The old mouse shook his head again. “Not anymore.” Pikachu walked
over to a nearby pond to look at his own reflection in the water. He looked
disheveled as well, his cheeks beginning to fade, though he was still young.
The potion seemed to make everything better but it made you worse. He told
the old mouse he wasn’t feeling well and returned to his nest.

Not long after that Pikachu saw his old friend Vulpix. He almost didn’t
recognize her, she was so grown up and beautiful. Instead of showing himself,
he stayed hidden in his nest. He didn’t want her to see how ragged and ugly
he’d gotten.

That night the biggest storm ever hit the forest, and the lightning seemed so
close it was like jagged hands reaching down to grab you and the thunder
sounded like it was exploding all around your head.
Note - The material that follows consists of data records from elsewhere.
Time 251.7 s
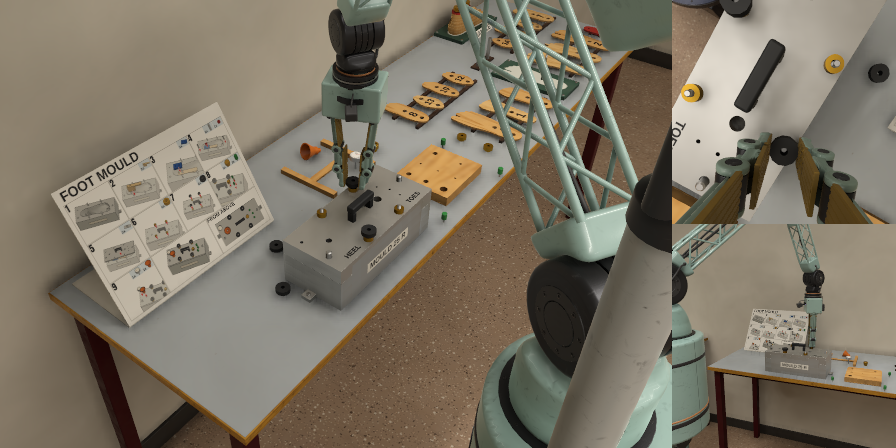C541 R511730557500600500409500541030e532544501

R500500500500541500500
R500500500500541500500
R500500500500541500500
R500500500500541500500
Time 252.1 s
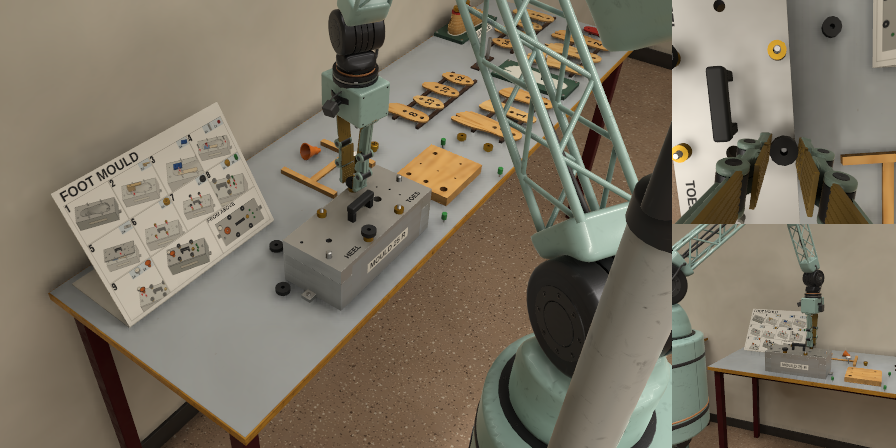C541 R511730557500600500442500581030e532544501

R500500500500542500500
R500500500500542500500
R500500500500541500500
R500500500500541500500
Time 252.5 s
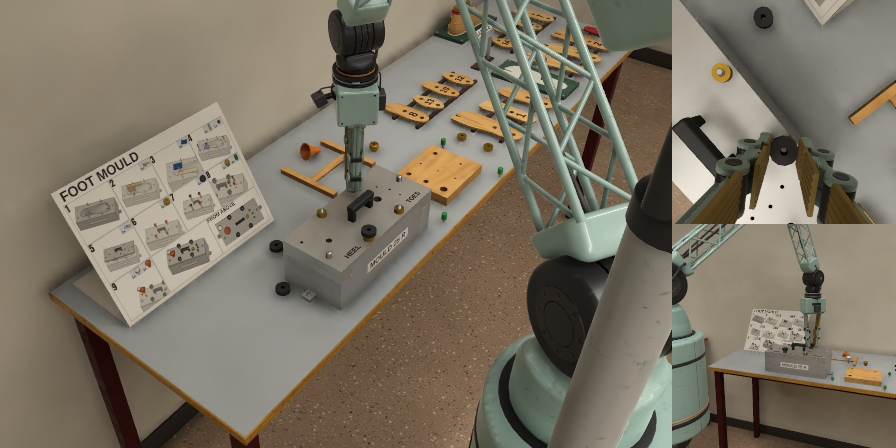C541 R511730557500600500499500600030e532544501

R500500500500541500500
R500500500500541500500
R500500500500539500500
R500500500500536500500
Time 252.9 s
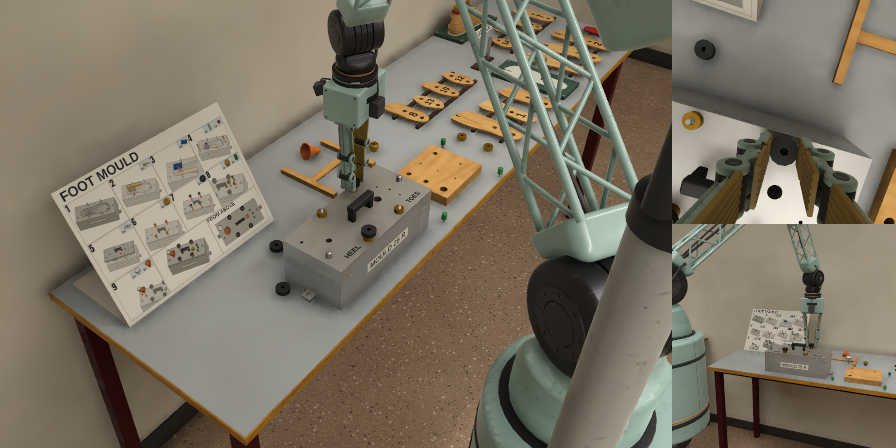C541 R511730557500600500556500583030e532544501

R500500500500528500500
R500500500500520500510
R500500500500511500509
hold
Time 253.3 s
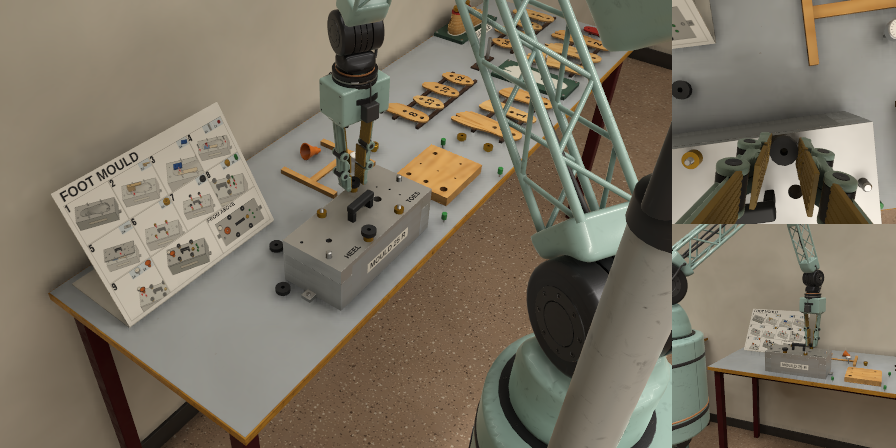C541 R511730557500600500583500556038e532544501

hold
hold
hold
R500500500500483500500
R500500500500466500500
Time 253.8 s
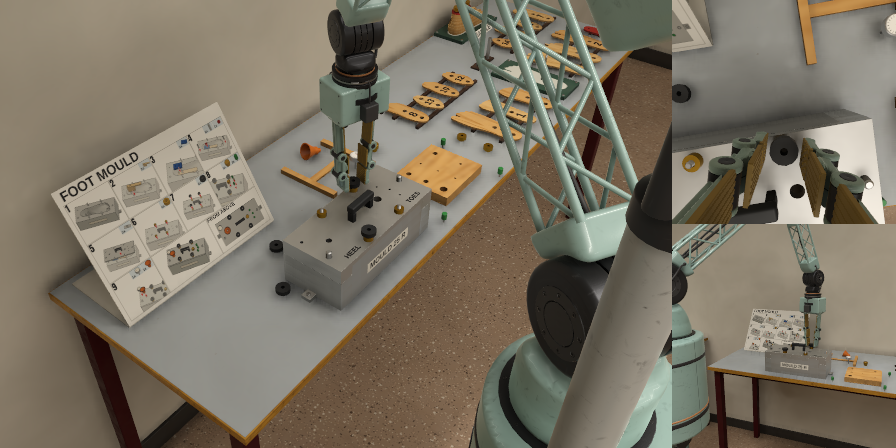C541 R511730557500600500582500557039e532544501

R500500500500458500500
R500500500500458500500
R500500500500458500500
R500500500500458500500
Pikachu tried to be brave,
but he couldn’t do it and he ran down into the old mouse’s cave. He was just
about to take the potion, when he heard his old friend shouting from out in the
woods. He looked from the potion to the outside, the mouth of the cave
flashing with the constant bolts of terrible electricity, and he summoned all the
courage in his little body, and he left the old mouse in his cave and ran out into
the storm.
Trees were struck and fell with cracking noises nearly as loud as the
thunder. Leaves slapped against his face, flying sideways through the woods
in the wind like wet bats, and the rain made it so hard to see. He heard his
friend shout for help again and saw her ahead through the storm. A tree had
fallen upon her back and she was stuck. Pikachu ran over.

Vulpix saw him and cried out, “Help, please!”
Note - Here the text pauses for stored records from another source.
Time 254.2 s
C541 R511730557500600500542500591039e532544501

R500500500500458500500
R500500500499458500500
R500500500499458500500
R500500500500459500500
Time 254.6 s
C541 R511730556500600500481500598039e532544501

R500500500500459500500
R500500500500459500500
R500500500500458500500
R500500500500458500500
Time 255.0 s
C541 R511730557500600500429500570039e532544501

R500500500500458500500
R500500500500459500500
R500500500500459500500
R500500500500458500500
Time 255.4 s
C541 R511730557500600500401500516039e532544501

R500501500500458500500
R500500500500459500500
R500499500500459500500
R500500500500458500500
He tried to push against the tree, but he was just a little mouse and it didn’t
budge one bit. None of the other animals were out; they were all hiding away
from the storm and couldn’t hear them to come help. It was up to Pikachu.
He stood back a bit and closed his eyes to focus. He had to do it for her.
Summoning all his power, Pikachu’s cheeks began to glow, then his whole
body and he felt it come surging up. To both of their amazement, he shot a
bolt of electricity straight at the tree, breaking it into pieces, and his friend was
freed.

Almost instantly the storm began to pass. Vulpix stood up and looked at
Pikachu with a smile. “I’ve been looking all over for you,” she said. “I
wanted to tell you to come back to the rest of us. Why’d you run away?”

“Because I couldn’t make lightning,” Pikachu told her.
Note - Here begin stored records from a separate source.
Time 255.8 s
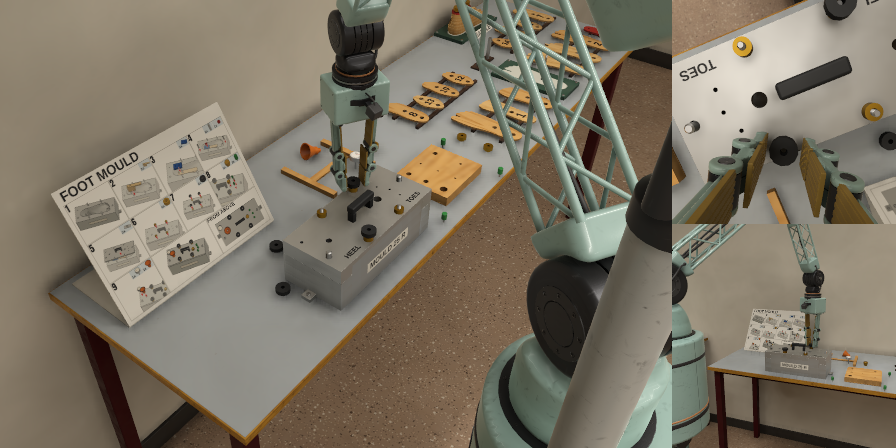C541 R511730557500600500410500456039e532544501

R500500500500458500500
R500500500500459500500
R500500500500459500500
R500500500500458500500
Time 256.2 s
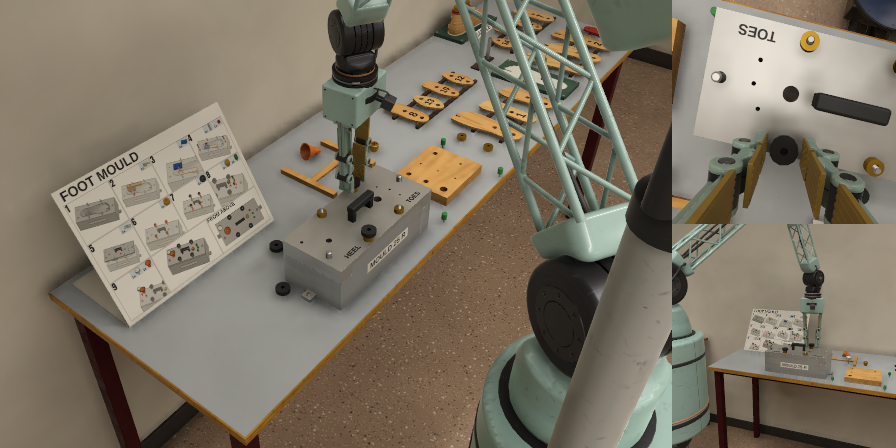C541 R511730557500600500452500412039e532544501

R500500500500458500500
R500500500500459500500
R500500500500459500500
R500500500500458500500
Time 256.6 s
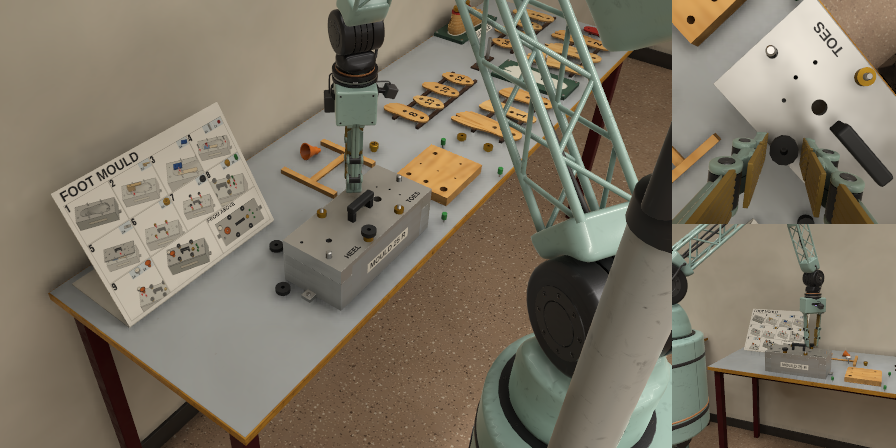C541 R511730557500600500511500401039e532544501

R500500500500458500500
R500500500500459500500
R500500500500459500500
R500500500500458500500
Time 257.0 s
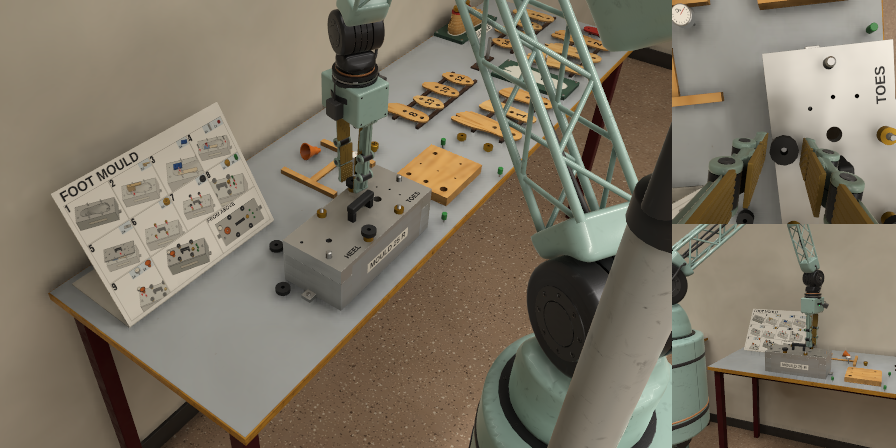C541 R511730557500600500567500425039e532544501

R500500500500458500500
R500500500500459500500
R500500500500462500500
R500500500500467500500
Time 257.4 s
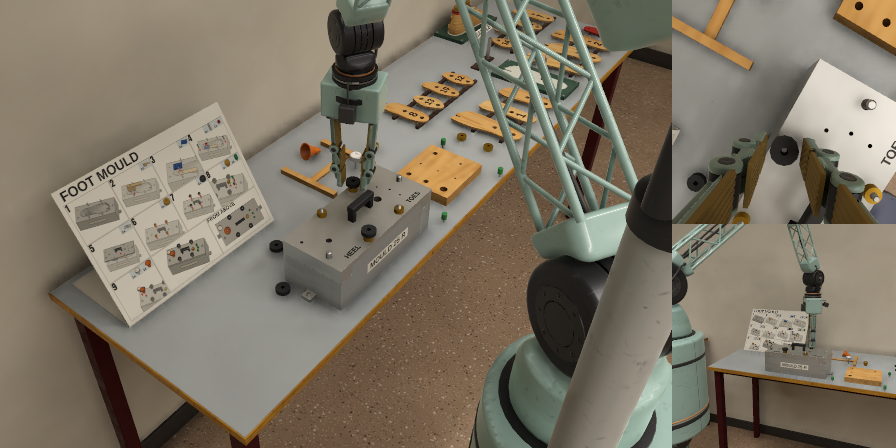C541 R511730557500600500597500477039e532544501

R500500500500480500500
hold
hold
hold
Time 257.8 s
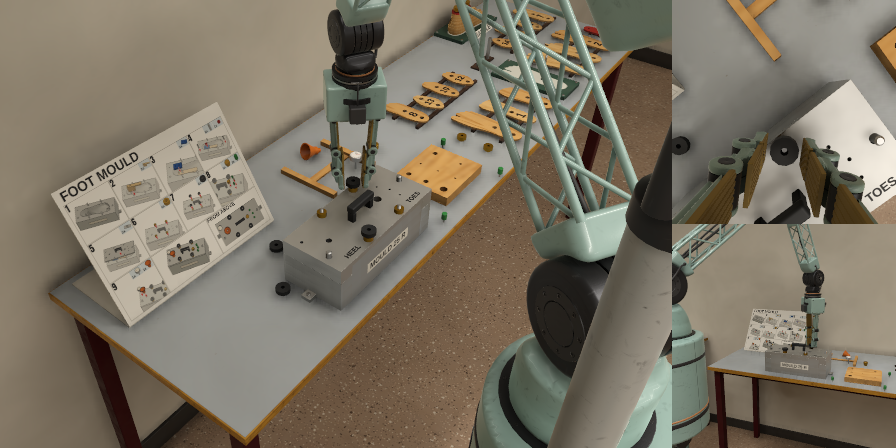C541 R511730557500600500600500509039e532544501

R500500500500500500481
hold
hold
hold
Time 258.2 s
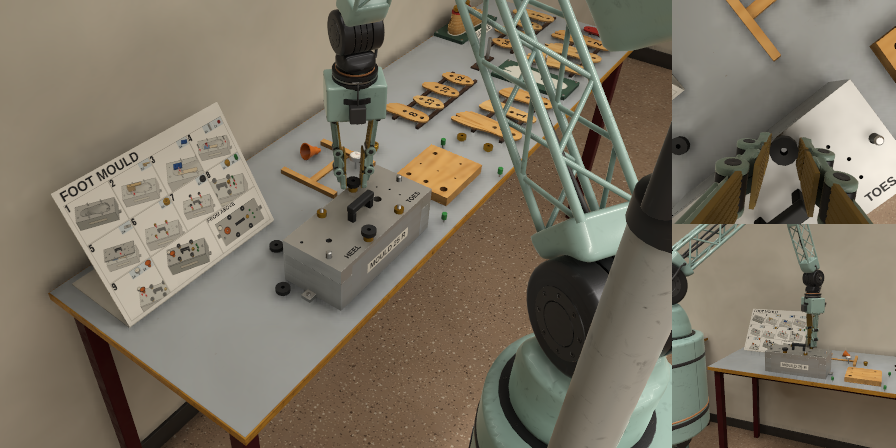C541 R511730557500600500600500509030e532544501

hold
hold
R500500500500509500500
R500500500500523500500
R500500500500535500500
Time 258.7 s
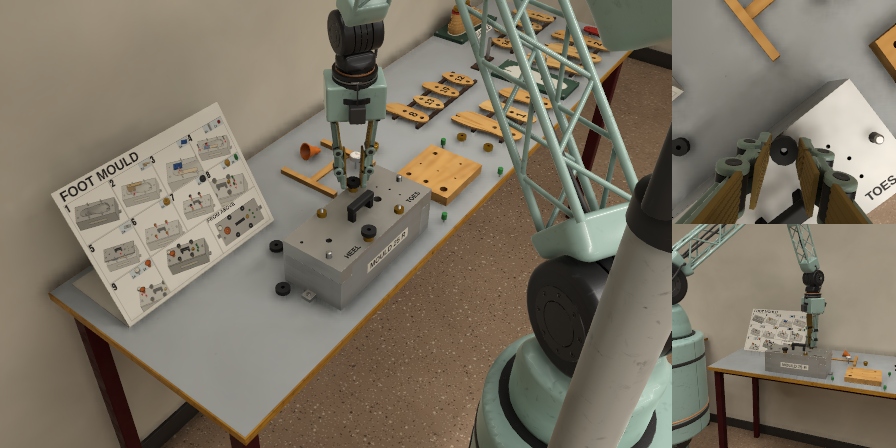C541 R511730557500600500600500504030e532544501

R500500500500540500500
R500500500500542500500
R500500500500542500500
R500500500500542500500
“I didn’t care about that,” she told him. “Lots of us didn’t care about that.
Besides, you just did it.”

He smiled back at her and nodded. “Yes, I guess I did.” And they began to
walk back towards their old home together. Pikachu snuck over to the pond
again to glance at himself. In the reflection he could see that his fur was
bright again, his cheeks scarlet.

When he got back to the other Pokemon in the forest his parents ran over to
hug him and tell him they missed him so much. They didn’t even ask if he
could make lightning yet, and he didn’t tell them. He lived in a little thicket
with Vulpix happily ever after, and he knew that if she ever needed him to be
able to make lightning, he’d be able to do it for her.